Когда Катя оказалась в Нагорном парке, она долго сидела на грязном истоптанном снегу. Пока церковный сторож не подошёл к ней и не спросил, не нужна ли ей помощь?
Катя была как в тумане и плохо понимала, чего этот завязавший синяк от неё хочет, пока сторож не позвал на помощь батюшку.
И тут Катя обнаружила, что церковь достроена.
Она огляделась по сторонам и увидела, что вся поверхность горы изъезжена тяжёлой техникой. Совсем недавно они проходили здесь со Светкой и Колей. Тогда только-только выкопали котлован под фундамент на месте кладбища, и шли споры, будет ли церковь на этом месте или нет. В интернете шум горой стоял по поводу раскопанного кладбища и по поводу того, что церковь хотят построить на костях. А теперь уже купол стоит, на куполе – крест, и, судя по всему, церковь действует – уже открыта для прихожан…
И вместо привычных тропинок, по которым она частенько ходила на метро, теперь накатанные дороги…
Не обращая внимания на батюшку и сторожа, Катя подошла к краю и увидела: на набережной вовсю ведутся работы по расширению и укреплению берега – ставят бетонные стены, которые должны сдерживать Обь во время половодья.
А ведь про набережную разговоров и не велось!
Теперь же внизу полно кранов, самосвалов, экскаваторов. Словно мураши, бегают, суетятся люди… Хотя ещё раннее утро – солнце только что оторвалось от горизонта!
Правда, восход зимой в Сибири – это вполне себе уже рабочее время…
Осенённая догадкой, Катя повернулась к батюшке.
– Какой сейчас год?
– 7 ноября 2016 года – День Октябрьской революции, – ответил батюшка и, тяжело вздохнув, тихо добавил: – Такая молодая… Я б этих наркодилеров…
– Спасибо, – автоматически ответила Катя.
Огорошенная новостью, она села прямо на снег. Было же 15 февраля 2015-го, когда они с Пашкой… Значит, прошло уже больше, чем полтора года!..
Вспомнив Пашку, Катя заплакала.
– Ну что ты? Что ты? – принялся успокаивать её батюшка, помогая подняться. – Господь заботится о каждой душе, нужно только принять его заботу.
– Я хочу домой, – прошептала Катя.
– Давай я позвоню твоим родным. Номер телефона скажи?
И батюшка достал смартфон из кармана куртки, накинутой поверх длинного чёрного подрясника.

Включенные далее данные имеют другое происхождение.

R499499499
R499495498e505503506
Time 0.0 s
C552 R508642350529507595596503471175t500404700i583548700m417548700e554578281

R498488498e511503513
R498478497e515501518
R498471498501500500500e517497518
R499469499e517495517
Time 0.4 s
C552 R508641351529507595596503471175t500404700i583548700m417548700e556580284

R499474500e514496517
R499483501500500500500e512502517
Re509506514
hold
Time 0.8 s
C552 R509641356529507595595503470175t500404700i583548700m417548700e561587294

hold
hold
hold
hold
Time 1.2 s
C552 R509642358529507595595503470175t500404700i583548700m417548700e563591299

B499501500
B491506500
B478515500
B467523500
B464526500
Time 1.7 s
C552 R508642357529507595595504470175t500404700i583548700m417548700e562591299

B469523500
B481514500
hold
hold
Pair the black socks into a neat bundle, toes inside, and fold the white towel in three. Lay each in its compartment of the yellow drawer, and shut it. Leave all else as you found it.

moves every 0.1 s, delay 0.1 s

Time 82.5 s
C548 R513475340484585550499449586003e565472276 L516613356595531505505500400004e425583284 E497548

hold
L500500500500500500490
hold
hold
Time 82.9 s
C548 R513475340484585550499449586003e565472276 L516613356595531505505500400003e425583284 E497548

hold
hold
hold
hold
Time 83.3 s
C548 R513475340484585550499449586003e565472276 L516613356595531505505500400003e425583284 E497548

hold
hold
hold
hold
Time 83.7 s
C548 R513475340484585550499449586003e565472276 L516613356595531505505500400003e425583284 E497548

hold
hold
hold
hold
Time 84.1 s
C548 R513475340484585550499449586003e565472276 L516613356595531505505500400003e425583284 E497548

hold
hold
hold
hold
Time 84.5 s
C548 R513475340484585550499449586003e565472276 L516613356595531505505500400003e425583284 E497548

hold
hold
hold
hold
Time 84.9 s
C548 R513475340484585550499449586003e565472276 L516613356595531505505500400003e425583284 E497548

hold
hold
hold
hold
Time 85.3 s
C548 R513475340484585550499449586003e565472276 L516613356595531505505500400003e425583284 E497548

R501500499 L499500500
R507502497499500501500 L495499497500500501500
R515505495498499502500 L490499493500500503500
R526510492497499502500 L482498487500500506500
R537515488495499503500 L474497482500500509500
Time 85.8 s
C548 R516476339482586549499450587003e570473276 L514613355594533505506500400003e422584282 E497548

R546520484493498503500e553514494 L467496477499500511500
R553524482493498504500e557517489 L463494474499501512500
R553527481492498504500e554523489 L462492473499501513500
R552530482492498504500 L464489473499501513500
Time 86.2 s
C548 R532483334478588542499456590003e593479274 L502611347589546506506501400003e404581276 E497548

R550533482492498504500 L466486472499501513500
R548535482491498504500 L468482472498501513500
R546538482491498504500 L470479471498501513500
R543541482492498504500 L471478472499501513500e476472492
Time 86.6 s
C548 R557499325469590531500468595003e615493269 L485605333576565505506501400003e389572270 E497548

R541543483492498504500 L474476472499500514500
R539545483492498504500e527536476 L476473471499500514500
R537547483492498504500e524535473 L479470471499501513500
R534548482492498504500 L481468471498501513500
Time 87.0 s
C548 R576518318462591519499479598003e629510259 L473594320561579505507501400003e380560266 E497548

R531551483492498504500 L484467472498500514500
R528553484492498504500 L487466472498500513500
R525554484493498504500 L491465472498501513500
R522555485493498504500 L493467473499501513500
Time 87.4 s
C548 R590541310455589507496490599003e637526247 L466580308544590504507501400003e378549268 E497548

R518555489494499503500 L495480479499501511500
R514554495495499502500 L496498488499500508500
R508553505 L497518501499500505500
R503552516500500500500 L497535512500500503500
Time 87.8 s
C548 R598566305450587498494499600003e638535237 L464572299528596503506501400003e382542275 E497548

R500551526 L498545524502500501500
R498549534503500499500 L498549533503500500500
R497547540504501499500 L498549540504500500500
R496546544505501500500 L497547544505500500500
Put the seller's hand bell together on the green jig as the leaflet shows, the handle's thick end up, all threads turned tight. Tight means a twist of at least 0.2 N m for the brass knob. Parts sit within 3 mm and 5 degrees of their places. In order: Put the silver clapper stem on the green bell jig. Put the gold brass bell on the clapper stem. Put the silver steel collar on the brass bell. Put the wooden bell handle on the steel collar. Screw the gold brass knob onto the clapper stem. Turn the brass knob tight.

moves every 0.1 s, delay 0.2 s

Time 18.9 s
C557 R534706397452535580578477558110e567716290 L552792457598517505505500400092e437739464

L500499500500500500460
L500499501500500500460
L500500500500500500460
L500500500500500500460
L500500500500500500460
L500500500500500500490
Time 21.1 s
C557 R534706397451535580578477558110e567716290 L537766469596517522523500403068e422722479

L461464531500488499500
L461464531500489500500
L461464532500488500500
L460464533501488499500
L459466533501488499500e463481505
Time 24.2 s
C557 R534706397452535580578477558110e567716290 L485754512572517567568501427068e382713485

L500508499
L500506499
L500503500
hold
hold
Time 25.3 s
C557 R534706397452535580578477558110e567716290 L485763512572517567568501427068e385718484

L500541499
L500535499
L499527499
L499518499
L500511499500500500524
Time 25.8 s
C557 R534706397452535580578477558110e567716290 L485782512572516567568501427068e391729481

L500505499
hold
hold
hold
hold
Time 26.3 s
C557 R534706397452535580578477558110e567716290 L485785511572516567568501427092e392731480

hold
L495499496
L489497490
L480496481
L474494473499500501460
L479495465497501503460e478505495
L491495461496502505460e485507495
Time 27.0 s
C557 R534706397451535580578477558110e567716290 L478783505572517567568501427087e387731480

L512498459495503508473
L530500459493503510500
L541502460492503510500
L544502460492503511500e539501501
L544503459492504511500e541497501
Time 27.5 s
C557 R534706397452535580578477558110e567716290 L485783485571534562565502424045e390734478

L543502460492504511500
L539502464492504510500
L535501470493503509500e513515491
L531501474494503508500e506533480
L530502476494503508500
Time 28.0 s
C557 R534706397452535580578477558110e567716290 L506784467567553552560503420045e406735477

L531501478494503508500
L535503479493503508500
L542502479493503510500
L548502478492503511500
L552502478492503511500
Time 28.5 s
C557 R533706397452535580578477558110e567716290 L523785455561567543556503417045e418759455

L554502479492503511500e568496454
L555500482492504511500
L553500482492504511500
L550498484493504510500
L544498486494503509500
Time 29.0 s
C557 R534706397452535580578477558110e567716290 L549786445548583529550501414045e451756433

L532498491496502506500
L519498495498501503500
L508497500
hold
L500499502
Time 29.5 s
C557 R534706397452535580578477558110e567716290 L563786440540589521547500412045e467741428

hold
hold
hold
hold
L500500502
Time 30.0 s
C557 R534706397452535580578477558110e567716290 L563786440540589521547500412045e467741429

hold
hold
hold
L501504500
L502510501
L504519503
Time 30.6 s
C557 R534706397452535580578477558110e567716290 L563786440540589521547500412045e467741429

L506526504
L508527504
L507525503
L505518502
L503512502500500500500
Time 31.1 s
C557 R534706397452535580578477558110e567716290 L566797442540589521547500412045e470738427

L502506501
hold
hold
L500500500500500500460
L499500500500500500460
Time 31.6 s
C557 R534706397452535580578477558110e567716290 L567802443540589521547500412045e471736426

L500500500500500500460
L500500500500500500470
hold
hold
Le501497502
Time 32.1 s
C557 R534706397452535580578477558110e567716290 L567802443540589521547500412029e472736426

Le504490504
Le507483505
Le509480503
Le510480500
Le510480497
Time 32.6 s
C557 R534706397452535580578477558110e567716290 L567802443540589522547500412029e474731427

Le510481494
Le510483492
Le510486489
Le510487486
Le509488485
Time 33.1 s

Катя посмотрела на батюшку с удивлением и сказала:
– Спасибо, я сама. Я тут недалеко живу.
Батюшка критически оглядел девушку – одежда с чужого плеча, обувь не по размеру – и более настойчиво предложил:
– Давай всё-таки позвоним твоим родителям? Или пусть вон Васильич проводит тебя. – Батюшка кивнул на церковного сторожа, тот стоял чуть в стороне, готовый в любой момент прийти на помощь.
Катя тоже посмотрела на сторожа и отрицательно покачала головой.
Она действительно не знала, что делать. Её полтора года не было дома, если батюшка не врёт, конечно. С другой стороны, зачем ему врать? Да и церковь, и набережная подтверждали, что так и есть… Но полтора года! Вот мама ругаться будет!
Но домой идти надо!
Катя шагнула и запнулась. В Пашкиных ботинках, в Пашкином комбинезоне и в Пашкиной куртке. Ходить в Неосибе по вычищенным улицам – это одно. А тут по ледяной колее – совсем другое.
Но прийти домой в таком виде! Мало того, что её не было полтора года, так ещё и в чужой одежде!
Катя беспомощно посмотрела на батюшку, а он, деловито держа смартфон и двигая пальцами по экрану, открыл страницу с набором номера.
– Диктуй! – сказал он голосом, не требующим возражений.
И Катя продиктовала номер мамы.
Дождавшись ответа, батюшка сказал в трубку:
– Добрый день… – Обернувшись к Кате, спросил: – Как маму зовут?
Катя сказала.
– Алла Игоревна, добрый день! Вас беспокоит служитель храма Иоанна Предтечи. Тут ваша дочь…
На том конце зарыдали…
– Алла Игоревна!.. Алла Игоревна!.. – пытался докричаться батюшка.
Через какое-то время ответил другой голос – мужской:
– Слушаю вас!
– Тут девушка в Нагорном парке. Она этот номер назвала. Извините, если я попал не туда. – Батюшка явно был сконфужен.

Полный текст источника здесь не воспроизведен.